The U.S. Department of Justice (DOJ) on Tuesday issued a memorandum to all federal agencies that further delineates specific practices that the Trump administration considers violations of civil rights law, including diversity, equity and inclusion (DEI) programs. The memo generally follows previous executive orders and guidance documents in this area.

While the guidance applies to all recipients of federal funds, many of the examples of potentially illegal practices cited concern education. These include lounges and other spaces set aside for specific groups, race and gender-based scholarships, and university hiring and admissions policies. Overall, the DOJ memo broadens the scope of practices identified by the administration as potentially violating federal law.
As with the previous guidance in this area, such as the U.S. Education Department’s (ED) February 14 Dear Colleague Letter, a careful reading is warranted. In several instances, the memo seems to declare broadly that a certain practice is illegal, but a close reading somewhat narrows the scope. This is especially apparent in the section of the guidance that addresses use of “proxies” for protected characteristics, which is an expansion upon previous guidance. The memo notes that use of “proxies” must be intended to “advantage or disadvantage individuals based on protected characteristics” and goes on to list examples that are “potentially” unlawful, including cultural competence requirements in hiring, geographically targeted recruitment and diversity statements.
Many legal scholars noted after the executive orders and previous Trump administration guidance in this area that it is the courts that decide whether a given practice runs afoul of the Constitution and federal civil rights law, and that any practice that was legal before the guidance was issued is still legal. The same is true for this DOJ memo. Many of the practices listed in the memo have not been found by courts to be generally unlawful, but the legal landscape is ever-shifting.
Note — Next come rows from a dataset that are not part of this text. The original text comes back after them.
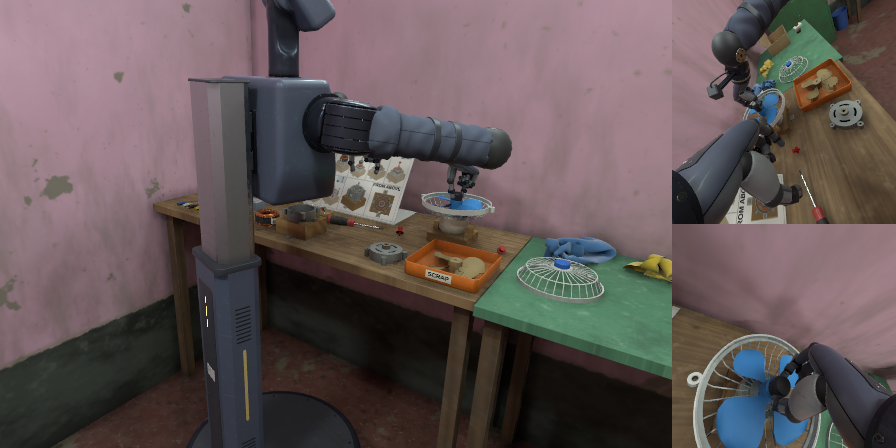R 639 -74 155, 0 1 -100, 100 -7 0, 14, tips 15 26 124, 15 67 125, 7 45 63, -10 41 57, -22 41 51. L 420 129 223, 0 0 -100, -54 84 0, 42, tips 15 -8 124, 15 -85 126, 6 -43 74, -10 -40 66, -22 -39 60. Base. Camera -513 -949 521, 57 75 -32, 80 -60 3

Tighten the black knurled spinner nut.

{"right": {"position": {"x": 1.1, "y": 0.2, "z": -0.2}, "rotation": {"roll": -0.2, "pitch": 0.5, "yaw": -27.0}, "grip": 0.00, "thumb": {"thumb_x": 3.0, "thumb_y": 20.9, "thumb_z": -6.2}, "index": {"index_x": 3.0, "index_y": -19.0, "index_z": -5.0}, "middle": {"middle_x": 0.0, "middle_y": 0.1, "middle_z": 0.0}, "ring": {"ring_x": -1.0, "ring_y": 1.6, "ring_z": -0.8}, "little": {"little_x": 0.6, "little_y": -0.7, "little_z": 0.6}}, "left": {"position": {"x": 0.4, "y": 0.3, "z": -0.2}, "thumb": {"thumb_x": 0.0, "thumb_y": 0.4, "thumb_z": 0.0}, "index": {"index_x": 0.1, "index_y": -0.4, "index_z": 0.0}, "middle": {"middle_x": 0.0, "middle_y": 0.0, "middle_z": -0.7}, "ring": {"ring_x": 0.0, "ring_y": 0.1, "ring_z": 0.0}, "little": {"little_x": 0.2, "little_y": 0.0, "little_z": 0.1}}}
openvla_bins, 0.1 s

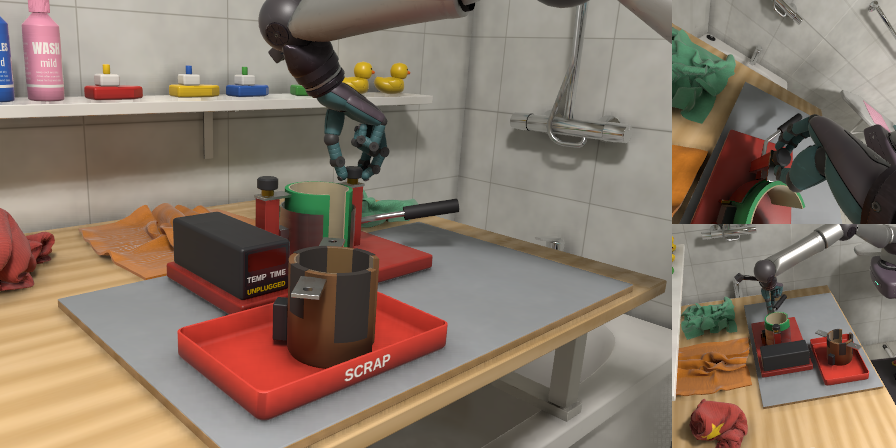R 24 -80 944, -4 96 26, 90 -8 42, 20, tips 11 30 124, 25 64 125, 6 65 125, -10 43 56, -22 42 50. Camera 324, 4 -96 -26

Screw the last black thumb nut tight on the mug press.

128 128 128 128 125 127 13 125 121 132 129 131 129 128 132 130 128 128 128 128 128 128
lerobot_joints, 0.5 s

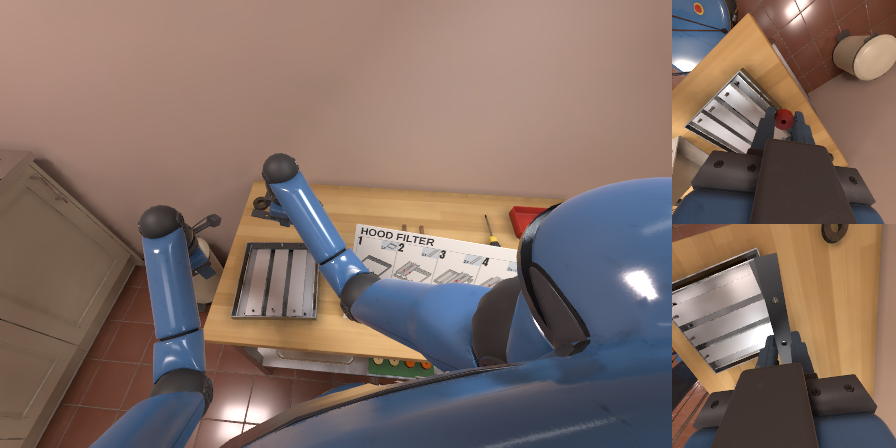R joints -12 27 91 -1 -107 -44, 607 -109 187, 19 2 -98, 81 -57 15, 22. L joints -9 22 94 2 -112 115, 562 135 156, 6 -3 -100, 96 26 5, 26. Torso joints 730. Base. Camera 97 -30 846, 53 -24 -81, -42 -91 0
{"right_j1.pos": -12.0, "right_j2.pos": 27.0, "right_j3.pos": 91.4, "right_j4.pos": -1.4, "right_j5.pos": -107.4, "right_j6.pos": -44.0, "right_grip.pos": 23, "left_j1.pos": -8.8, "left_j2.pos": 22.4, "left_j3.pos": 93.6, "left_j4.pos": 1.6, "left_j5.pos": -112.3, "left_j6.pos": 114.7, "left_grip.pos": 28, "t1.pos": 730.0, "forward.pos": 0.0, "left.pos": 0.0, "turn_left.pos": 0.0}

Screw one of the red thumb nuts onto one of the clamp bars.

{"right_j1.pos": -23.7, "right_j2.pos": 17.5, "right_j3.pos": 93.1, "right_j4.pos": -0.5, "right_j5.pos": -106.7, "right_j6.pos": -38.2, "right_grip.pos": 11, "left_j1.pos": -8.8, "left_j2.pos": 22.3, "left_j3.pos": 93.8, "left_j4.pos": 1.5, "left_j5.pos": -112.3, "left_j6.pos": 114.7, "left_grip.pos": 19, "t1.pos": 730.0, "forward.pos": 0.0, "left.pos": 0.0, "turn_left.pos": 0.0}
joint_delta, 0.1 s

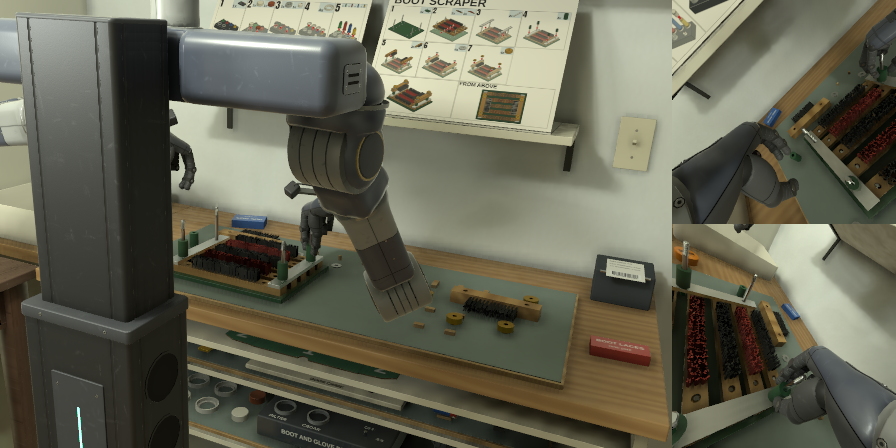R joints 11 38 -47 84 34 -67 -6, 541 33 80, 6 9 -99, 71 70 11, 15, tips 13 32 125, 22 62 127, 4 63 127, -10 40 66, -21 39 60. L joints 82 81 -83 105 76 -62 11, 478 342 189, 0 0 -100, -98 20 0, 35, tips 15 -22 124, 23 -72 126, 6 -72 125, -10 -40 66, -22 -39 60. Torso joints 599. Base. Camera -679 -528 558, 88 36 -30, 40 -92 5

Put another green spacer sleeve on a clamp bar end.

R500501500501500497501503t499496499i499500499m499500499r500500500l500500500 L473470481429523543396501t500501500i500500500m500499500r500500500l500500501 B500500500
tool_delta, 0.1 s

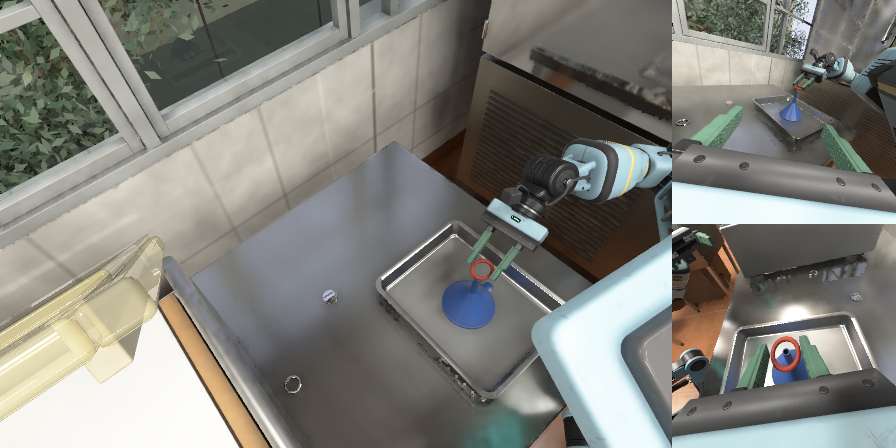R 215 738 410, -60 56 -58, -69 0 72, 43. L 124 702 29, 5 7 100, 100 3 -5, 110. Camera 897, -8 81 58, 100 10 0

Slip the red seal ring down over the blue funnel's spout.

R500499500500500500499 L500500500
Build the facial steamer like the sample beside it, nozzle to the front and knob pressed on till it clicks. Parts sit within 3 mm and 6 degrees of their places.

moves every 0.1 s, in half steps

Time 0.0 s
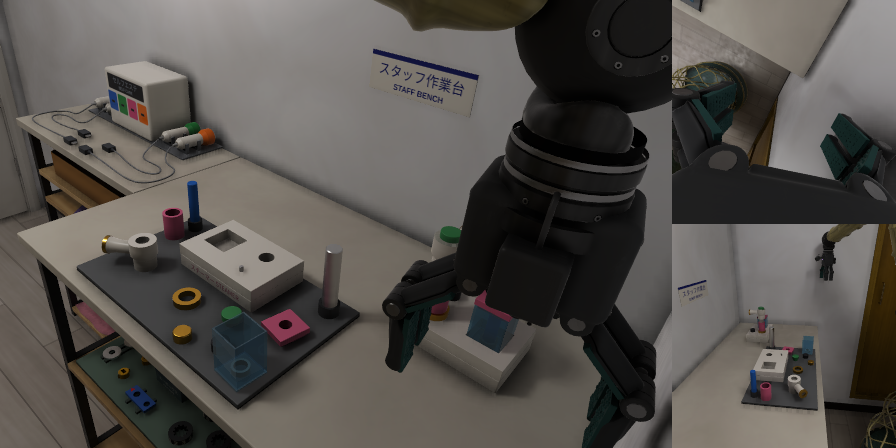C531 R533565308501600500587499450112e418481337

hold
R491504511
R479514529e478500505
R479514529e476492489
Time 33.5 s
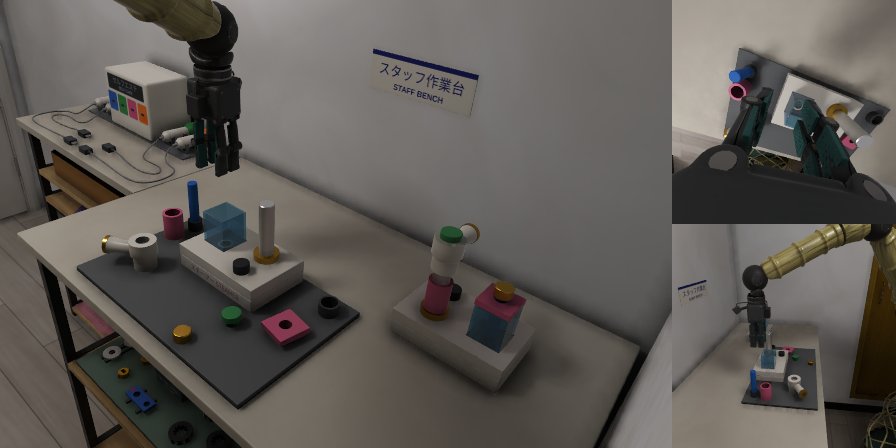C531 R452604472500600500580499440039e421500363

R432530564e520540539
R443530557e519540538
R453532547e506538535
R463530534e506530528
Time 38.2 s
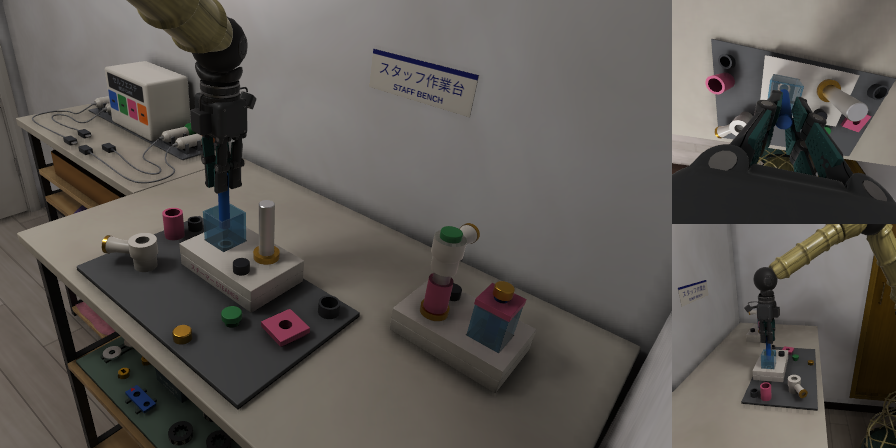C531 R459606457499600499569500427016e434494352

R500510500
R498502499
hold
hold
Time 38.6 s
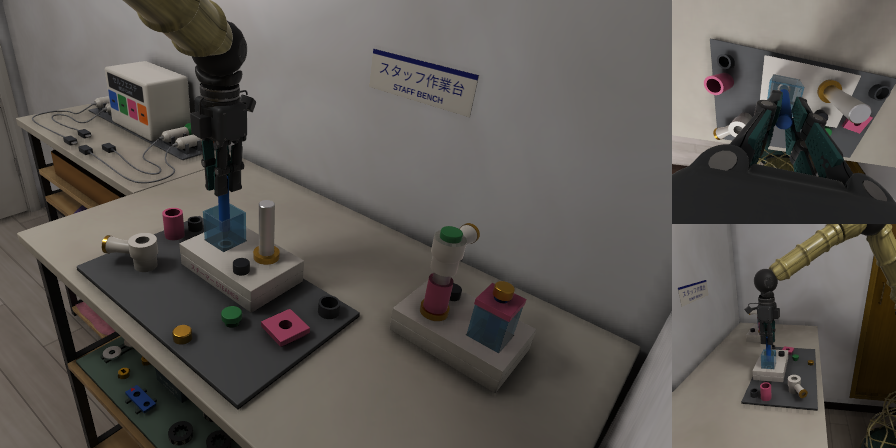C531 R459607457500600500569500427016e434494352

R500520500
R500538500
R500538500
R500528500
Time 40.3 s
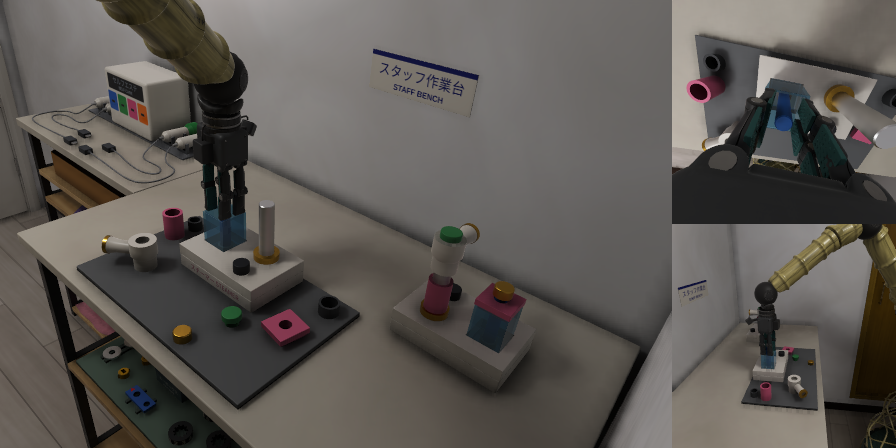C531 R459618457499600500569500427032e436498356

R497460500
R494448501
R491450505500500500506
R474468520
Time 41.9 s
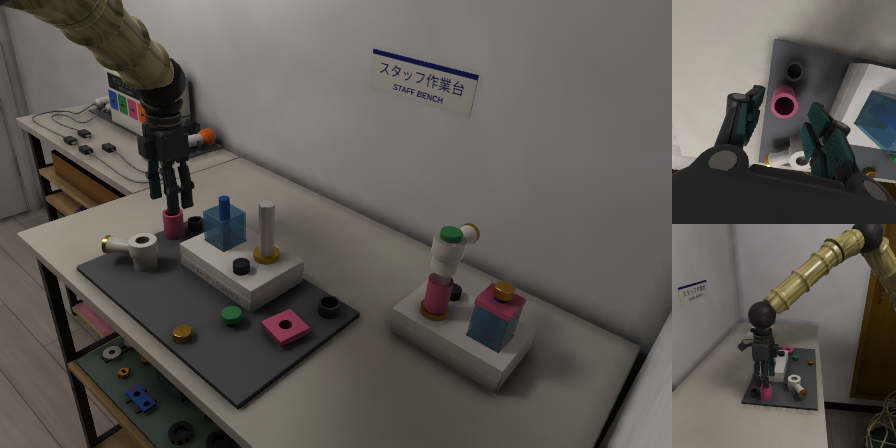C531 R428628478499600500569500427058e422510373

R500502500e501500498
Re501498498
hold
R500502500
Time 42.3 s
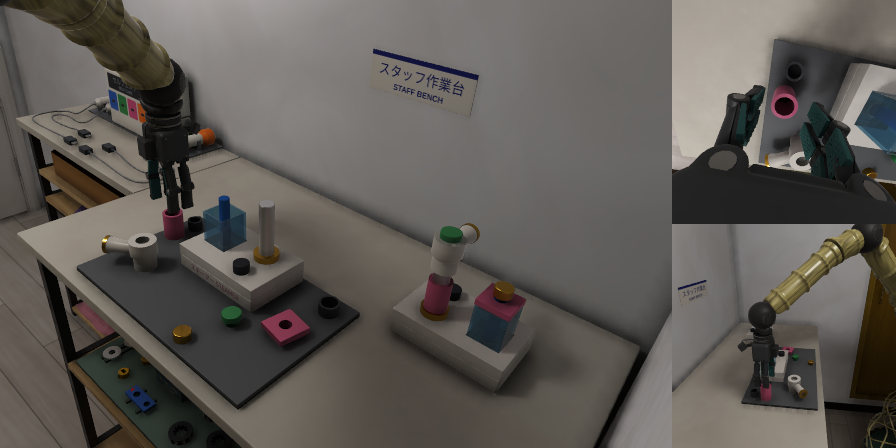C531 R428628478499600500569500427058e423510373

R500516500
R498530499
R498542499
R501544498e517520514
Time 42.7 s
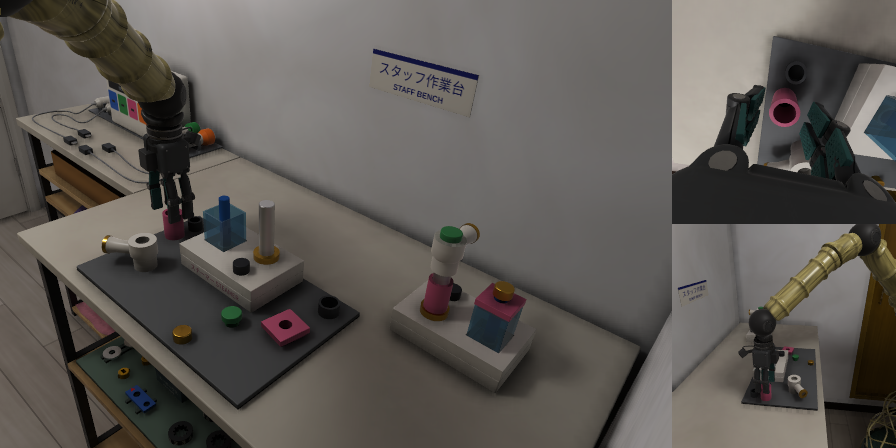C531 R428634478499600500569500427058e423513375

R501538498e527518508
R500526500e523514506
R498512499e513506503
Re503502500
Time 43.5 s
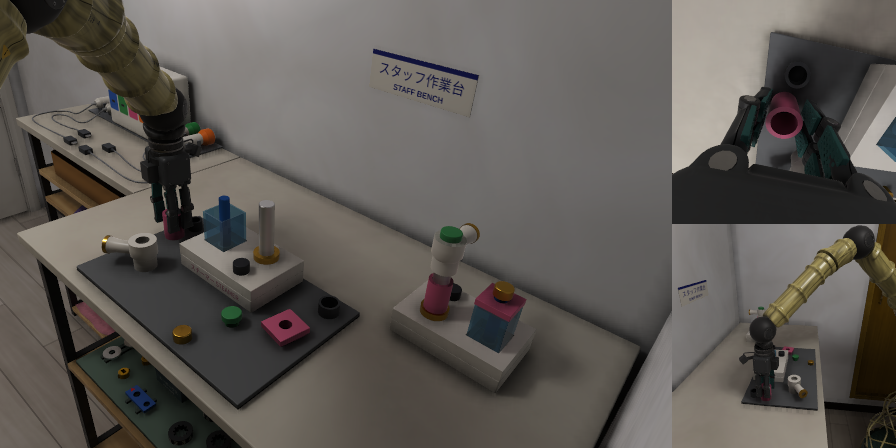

For example, the state of Tennessee and Students for Fair Admissions, the group that brought the lawsuit resulting in the Supreme Court decision prohibiting race-based admissions to achieve student diversity, have sued ED, arguing that the Hispanic-Serving Institutions program is unconstitutionally discriminatory. Many other lawsuits arguing against some of the practices listed in the DOJ memo are also pending.
As with the previously issued guidance, colleges are advised to consult with their legal counsel and possibly other state officials to determine what, if any, actions to take in response to the DOJ memo.